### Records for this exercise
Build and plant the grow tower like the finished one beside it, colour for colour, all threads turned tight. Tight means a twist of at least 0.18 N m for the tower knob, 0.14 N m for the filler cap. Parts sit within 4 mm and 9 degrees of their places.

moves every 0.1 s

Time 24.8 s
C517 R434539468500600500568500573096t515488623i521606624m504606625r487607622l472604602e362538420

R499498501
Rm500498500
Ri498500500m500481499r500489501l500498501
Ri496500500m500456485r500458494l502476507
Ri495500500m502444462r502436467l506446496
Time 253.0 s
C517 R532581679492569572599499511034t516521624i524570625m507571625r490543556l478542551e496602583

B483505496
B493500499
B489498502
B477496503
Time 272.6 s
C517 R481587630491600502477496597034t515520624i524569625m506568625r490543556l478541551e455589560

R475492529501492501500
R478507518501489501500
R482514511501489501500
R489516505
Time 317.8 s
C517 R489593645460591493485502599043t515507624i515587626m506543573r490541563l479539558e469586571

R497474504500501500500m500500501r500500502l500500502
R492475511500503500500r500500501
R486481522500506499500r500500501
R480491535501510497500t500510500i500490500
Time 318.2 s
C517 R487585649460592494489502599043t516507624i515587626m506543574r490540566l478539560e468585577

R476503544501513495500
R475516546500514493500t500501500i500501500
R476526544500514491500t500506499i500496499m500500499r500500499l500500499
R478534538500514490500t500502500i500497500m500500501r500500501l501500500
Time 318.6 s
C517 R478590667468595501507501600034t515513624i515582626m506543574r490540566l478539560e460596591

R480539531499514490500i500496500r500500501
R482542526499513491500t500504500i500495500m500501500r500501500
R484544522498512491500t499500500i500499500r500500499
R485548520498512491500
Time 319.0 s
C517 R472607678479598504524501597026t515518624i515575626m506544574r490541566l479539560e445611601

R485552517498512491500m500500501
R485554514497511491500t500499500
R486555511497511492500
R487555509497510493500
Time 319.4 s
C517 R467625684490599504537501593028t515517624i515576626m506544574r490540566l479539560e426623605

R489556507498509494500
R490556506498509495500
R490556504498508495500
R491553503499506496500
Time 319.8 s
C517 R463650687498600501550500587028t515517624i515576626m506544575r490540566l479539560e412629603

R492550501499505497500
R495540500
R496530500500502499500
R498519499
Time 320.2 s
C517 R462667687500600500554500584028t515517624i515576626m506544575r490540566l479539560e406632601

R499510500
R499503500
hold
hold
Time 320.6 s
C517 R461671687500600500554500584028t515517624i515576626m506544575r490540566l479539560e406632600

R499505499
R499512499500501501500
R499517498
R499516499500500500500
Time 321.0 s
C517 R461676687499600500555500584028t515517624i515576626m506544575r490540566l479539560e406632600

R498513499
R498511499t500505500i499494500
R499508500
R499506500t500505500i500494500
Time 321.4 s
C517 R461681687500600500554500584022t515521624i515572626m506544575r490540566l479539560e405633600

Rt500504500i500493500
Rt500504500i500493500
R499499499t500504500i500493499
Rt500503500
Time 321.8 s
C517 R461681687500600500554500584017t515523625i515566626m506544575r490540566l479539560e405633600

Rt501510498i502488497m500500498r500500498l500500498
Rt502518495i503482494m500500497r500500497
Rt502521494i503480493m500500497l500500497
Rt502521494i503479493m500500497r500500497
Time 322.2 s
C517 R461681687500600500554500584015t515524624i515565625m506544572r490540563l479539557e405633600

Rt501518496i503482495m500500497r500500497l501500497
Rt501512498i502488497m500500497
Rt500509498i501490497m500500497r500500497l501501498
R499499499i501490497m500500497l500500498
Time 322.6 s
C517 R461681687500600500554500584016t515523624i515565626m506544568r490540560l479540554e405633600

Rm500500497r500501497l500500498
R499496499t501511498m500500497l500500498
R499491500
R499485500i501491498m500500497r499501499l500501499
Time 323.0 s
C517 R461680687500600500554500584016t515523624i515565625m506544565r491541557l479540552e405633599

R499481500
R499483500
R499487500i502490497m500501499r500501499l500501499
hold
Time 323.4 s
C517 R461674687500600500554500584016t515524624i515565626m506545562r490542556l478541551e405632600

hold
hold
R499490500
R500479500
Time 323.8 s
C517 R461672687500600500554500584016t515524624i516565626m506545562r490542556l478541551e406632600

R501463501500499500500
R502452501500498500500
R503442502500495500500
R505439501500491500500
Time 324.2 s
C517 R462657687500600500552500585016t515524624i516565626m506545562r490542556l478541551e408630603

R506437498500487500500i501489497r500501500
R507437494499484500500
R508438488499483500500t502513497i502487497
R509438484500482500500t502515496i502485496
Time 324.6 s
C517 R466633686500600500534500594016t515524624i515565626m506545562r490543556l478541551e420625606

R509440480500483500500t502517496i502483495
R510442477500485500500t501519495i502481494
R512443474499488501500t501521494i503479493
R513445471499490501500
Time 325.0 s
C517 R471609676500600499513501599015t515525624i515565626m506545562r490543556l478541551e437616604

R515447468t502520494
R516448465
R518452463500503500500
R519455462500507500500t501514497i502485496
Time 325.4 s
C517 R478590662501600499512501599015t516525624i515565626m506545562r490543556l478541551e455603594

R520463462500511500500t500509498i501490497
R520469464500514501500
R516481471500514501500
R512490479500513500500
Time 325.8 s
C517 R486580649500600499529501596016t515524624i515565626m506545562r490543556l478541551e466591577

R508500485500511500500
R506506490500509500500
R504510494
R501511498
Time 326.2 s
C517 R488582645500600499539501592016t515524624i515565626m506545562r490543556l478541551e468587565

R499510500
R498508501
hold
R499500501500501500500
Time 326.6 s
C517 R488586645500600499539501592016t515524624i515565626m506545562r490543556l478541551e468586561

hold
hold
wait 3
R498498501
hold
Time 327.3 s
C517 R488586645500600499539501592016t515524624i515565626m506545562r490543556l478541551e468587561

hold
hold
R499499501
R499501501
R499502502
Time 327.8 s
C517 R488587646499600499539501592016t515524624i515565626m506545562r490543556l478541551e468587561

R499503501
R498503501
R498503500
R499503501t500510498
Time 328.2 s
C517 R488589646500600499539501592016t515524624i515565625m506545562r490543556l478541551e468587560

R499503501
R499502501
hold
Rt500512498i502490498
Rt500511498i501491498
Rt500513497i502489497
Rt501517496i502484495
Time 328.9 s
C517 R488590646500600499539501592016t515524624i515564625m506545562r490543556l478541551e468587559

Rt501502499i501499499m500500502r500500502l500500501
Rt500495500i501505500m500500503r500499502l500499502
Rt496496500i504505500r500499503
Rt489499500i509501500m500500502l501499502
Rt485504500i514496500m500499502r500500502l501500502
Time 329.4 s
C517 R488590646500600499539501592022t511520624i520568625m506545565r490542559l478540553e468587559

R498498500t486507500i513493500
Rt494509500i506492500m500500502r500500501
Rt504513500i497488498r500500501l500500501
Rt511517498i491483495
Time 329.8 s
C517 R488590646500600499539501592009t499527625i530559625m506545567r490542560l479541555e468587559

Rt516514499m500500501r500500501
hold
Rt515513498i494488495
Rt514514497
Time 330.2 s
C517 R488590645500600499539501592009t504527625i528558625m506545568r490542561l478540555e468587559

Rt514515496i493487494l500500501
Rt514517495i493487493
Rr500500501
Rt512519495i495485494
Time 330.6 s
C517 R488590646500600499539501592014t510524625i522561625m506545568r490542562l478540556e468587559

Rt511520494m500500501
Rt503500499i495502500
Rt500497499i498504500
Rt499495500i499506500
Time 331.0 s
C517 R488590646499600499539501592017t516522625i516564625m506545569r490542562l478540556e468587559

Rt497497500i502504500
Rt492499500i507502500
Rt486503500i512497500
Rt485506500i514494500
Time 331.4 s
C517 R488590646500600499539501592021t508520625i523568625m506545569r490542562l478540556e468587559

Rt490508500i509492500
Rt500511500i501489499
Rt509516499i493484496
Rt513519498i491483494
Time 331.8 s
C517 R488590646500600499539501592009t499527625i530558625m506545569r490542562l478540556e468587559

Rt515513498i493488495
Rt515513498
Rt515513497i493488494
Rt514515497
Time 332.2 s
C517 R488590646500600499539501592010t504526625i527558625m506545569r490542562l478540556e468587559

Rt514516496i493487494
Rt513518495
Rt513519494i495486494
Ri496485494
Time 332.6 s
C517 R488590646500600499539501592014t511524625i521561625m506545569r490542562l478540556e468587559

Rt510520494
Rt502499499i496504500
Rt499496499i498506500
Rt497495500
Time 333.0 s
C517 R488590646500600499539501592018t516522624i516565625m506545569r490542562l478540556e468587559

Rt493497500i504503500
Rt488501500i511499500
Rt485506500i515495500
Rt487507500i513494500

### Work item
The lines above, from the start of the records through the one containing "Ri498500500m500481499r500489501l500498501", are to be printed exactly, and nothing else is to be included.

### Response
Build and plant the grow tower like the finished one beside it, colour for colour, all threads turned tight. Tight means a twist of at least 0.18 N m for the tower knob, 0.14 N m for the filler cap. Parts sit within 4 mm and 9 degrees of their places.

moves every 0.1 s

Time 24.8 s
C517 R434539468500600500568500573096t515488623i521606624m504606625r487607622l472604602e362538420

R499498501
Rm500498500
Ri498500500m500481499r500489501l500498501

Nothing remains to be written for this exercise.